People with DM generally lose more teeth than persons without diabetes, but implant placement in not well controlled diabetics is not routinely performed due to the lack of relevant evidence and the risk for implant failure and associated complications. Chemically modified, micro-rough, hydrophilic (SLActive®) titanium implant surfaces have been shown to accelerate osseointegration of dental implants placed in diabetic animals. It has been hypothesized that this enhanced biologic response is due to the biocompatibility and hydrophilicity of the surface that actively attracts blood and is populated by progenitor cells, and growth factors that improve stromal cell differentiation.

Hypotheses:

It is hypothesized that hyperglycemia results in compromised vascularity in the mandible. Thus, hydrophilic TiZr implant surfaces (Roxolid®) that actively attract fluids and possess excellent osteoconductive properties, may enhance peri-implant bone response in diabetic patients to levels comparable to well-controlled diabetics.

Study Overview

Detailed Description

A high level of evidence exists to support the placement of implants in type 2 diabetics with glucosylated hemoglobin (HbA1c) levels within the normoglycemic range. Less information is available for the integration of implants placed in diabetics that cannot achieve good glycemic control, who may represent up to 50% of the diabetic patient population. Recent data from the medical literature have unveiled the deleterious effect of uncontrolled diabetes mellitus (DM) on the bone marrow. The microvascular alterations of DM on skeletal bones lead to microangiopathy, reduced blood flow and fatty degeneration in the bone marrow. Nascent theories that are founded upon the observation of increased levels of soluble osteoprotegerin (OPG) levels in uncontrolled DM implicate disruption of RANKL/OPG signaling as a potential pathway for the diabetes- related bone alterations. Nonetheless, no data is currently available on the pathophysiology of the alveolar bone in patients with DM.

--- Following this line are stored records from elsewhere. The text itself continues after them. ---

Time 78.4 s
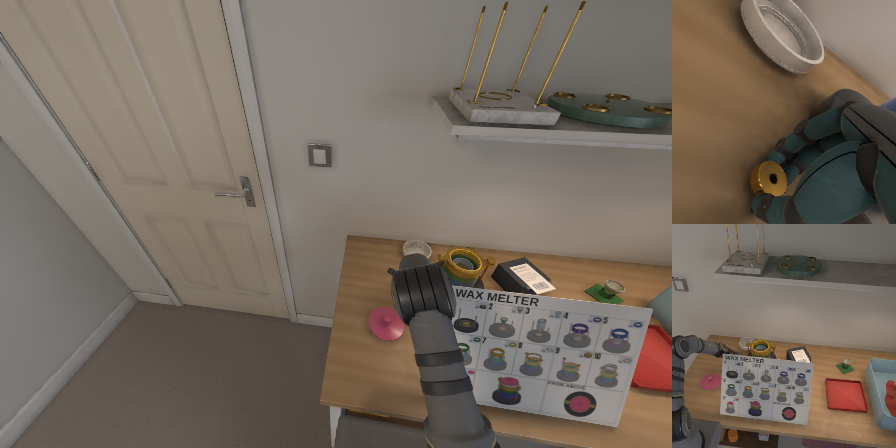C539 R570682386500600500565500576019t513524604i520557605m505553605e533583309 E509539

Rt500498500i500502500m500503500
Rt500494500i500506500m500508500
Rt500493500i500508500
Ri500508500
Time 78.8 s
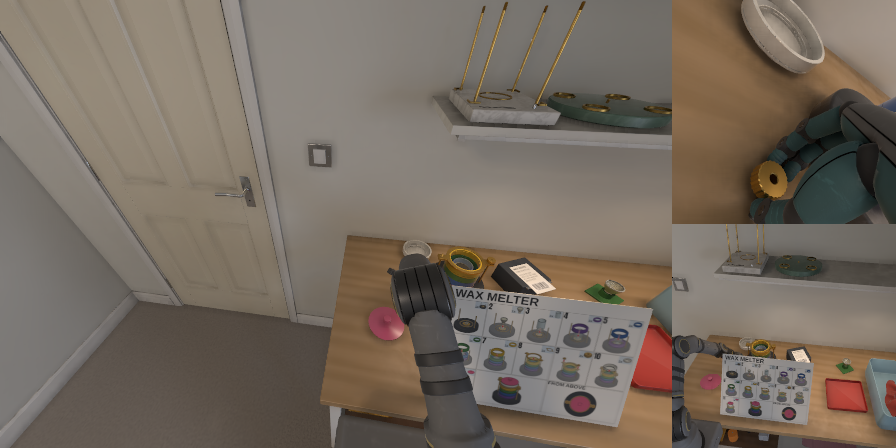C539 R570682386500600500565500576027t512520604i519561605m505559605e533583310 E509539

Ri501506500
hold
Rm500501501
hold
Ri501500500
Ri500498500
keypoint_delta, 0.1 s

It is hypothesized that 1) hyperglycemia results in compromised vascularity in the mandible, thus 2) hydrophilic TiZr implant surfaces (Roxolid®) that actively attract fluids and possess excellent osteoconductive properties, may enhance peri-implant bone response in not well-controlled diabetics (NCD) to levels comparable to well-controlled diabetics (WCD). We further hypothesize that the expected decreased RANKL/OPG ratio in NCD versus WCD will not recover during post-surgery bone remodeling. To assess our hypotheses, we will recruit n=21 type II WCD (HbA1c≤7.0%) and n=21 type II NCD (7.5%<HbA1c≤10%) seeking implant placement in the mandible. We will collect intra-operative bone specimens at baseline and blood samples to assess bone structural alterations (H&E stain), microvascular density (immunohistochemistry), bound RANKL/OPG (immunohistochemistry) and serum RANKL/OPG (ELISA). Implant integration and success will be assessed at 3, 6, 12 and 36-months.

Obtained results will give dental researchers new insights into the pathophysiology of the alveolar bone in diabetes and will provide information on the safety and efficacy of implant placement in type II diabetic patients that cannot control their glycemic status. Collectively, this work will pave the way for identifying efficacious implant treatment modalities for persons that live with type II diabetes to alleviate the morbidity associated with tooth loss in this susceptible population group.

Study Type

Observational

Enrollment (Actual)

42

Contacts and Locations

This section provides the contact details for those conducting the study, and information on where this study is being conducted.

Study Locations

    • Minnesota
      • Minneapolis, Minnesota, United States, 55455
        • University of Minnesota Advanced Education in Periodontology
    • Texas
      • Houston, Texas, United States, 78229-39000
        • University of Texas
    • Washington
      • Seattle, Washington, United States, 98195-7444
        • University of Washington

Participation Criteria

Researchers look for people who fit a certain description, called eligibility criteria. Some examples of these criteria are a person's general health condition or prior treatments.

Eligibility Criteria

Ages Eligible for Study

18 years to 85 years (Adult, Older Adult)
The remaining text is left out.